The economists say the most important cause of the increasing number of recipients is the loosening of eligibility criteria. In 1984, Congress “shifted the criteria for DI eligibility from a list of specific impairments to a more general consideration of a person’s medical condition and ability to work.” As a result, the typical disability recipient today is far less likely to have an easily verifiable ailment.

Seventy percent of workers receiving disability assistance fall into three large diagnostic groups: mental disorders (about 32 percent), musculoskeletal system and connective tissue (29 percent), and nervous system and sense organs (about 9 percent). The growth in these conditions explains more than 80 percent of the rise in disability payments since 1996. These medical gray areas can involve a judgment call.

Work Option

I believe that recipients of the aid are typically in pain, but many have a choice between suffering at work and going on disability. In boom times, the work option may seem more attractive, but as labor options contract, a steady check from the federal government can seem the better choice. The recession surely explains much of the 24 percent increase in the number of people receiving Social Security disability insurance since 2007.

The big fear is that those who went on disability during a downturn stay out of work forever, even as the economy recovers. The combination of a generous welfare system and a sharp recession is what led to long-term unemployment in Western Europe starting in the early 1970s.

Ten years ago, Alberto Alesina, Bruce Sacerdote and I wrote a paper trying to understand why Americans worked so much harder than Europeans. Those differences are starting to look less stark.

The political response to the low labor-force participation is to offer policies aimed at job creation. The right favors tax cuts. The left favors subsidized help through building roads and other infrastructure, and favoring particular sectors, such as “clean energy.”
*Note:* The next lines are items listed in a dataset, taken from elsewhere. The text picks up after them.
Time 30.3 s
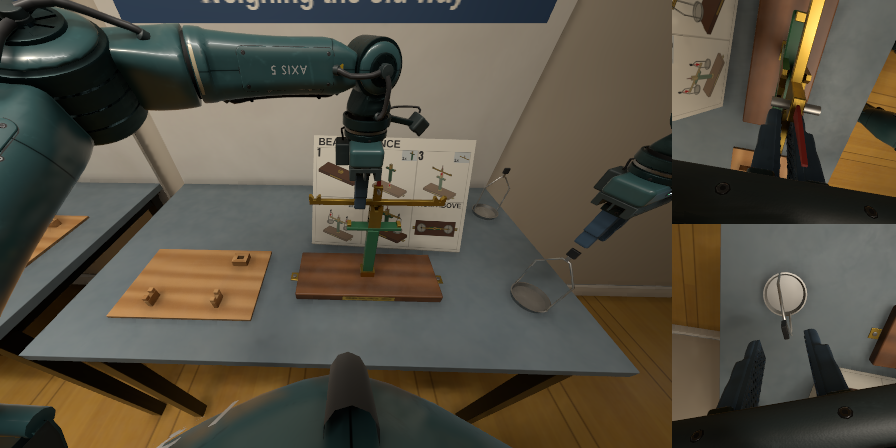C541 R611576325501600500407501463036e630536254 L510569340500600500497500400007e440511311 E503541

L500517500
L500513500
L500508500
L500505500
I’m skeptical that either approach can succeed, especially in helping the lower-skilled. Most sensible government investments require well-trained employees, such as engineers, not high school dropouts. Even if tax cuts help private-sector activity, there is little guarantee that businesses will start hiring from the bottom of the labor market.

We can do better by replacing the archaic system we have now with ones that offer better incentives to work. We have too many distinct programs (unemployment insurance, food stamps, housing vouchers) that penalize earnings, collectively creating a huge implicit tax that discourages work among the poor.

Duggan and David Autor, a Massachusetts Institute of Technology economist, have proposed reforming disability insurance in ways that encourage companies to keep employing disabled workers and impose higher costs on those that produce more disabled workers.